Silence fell. Thomas lifted his head slowly, uncertainty written plainly upon his face. Miss Weston’s eyes widened, though only slightly.
“General Thomas has the advantage,” she said after a moment. “His flanking manoeuvre was most effective.”
Dominic’s breath caught.
For an instant, the room seemed to waver. He turned to the boy.
“Your father,” Dominic said, more quietly than before, “was an excellent tactician as well.”
Thomas’s gaze lifted—still wary, but now threaded with something else. Something fragile.
“Will you…” His voice was scarcely audible. “Will you play with us?”
The question lingered in the air.
Dominic was aware of Miss Weston watching him, her gaze steady. Of Thomas, braced for refusal. Of the soldiers scattered across the carpet, awaiting command.

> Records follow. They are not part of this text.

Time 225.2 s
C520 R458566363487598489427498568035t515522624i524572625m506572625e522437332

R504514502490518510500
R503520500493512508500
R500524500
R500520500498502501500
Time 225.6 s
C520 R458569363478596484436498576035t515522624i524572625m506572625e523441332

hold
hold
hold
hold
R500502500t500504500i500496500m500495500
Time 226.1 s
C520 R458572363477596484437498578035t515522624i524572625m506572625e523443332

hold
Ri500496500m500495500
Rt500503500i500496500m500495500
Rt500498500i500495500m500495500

He thought of William. Of blood and darkness and the echo of a promise he had never truly known how to keep.
“I cannot,” he said at last. “I have estate business that requires my attention.”
The hope in Thomas’s eyes flickered and went out. He nodded once—too quickly—and turned back to the soldiers with the mechanical precision of a child who had long since ceased to expect anything.
Miss Weston’s expression did not alter, yet something shifted behind her eyes. Disappointment, perhaps. Or anger. Or something more disquieting—understanding.
“Of course, Your Grace,” she said evenly. “We shall not detain you.”
Dominic turned to leave. He had taken no more than three steps down the corridor when her voice halted him.
“Your Grace.”
He stopped, though he did not turn.
There was the faint sound of movement behind him—soft, deliberate. When she spoke again, her voice was lower.
“The boy believes you dislike him.”
Dominic’s hand came to rest against the wall.
“He does not understand absence,” she continued quietly. “He only knows that you are never there, and he has concluded that the fault must lie with him.”
The words struck deep. Dominic stood motionless, unable to move forward or back.
“I do not—” His voice faltered. “I do not dislike him.”
“Then perhaps,” she said, still in that same calm, unwavering tone, “you might consider allowing him to see that. Before it is too late.”
He did not answer. Could not. He walked away instead, his footsteps echoing down the empty corridor, and did not stop until he was safely enclosed within his study.
The whisky decanter stood where he had left it. He poured himself a glass, his hand unsteady.
He believes you dislike him.
He does not understand absence.
Before it is too late.
He drank. The burn did nothing to thaw the cold that gripped his chest.
***
That night, Dominic found himself standing outside Thomas’s room.
He could not have said how he came there. One moment, he had been in his study, watching the fire sink into embers; the next, he was climbing the stairs in darkness, drawn by some impulse he neither trusted nor understood toward the very wing he had avoided for months.
The door to the boy’s room was closed. No light showed beneath it. Thomas would be asleep—ought to be asleep—unaware of the man lingering beyond the threshold, unable to summon the courage to cross it.
Dominic raised his hand. Let it hover there, suspended, without touching the wood.
Beyond that door lay a child who had lost everything. A child who believed himself unwanted. A child who bore William’s name, William’s blood—the only remnant left of a life cut short—and Dominic could not bring himself to turn the handle.
Coward, he thought with sudden bitterness. Pathetic, broken coward.
He had stood in the breach at Badajoz. Had fought in close quarters, steel against steel. Had carried wounded men through fire and smoke and chaos.
And he could not open a door.
His hand fell to his side.
He remained where he was for some time, listening to the quiet, imagining the small figure within—curled beneath the covers, perhaps dreaming of faces that would never return.
I am sorry, he thought. William—I am sorry. I am trying. I do not know how to do this.
There was no answer.
There never was.
At length, Dominic turned away. He retreated to his chambers and did not sleep until the first light of dawn.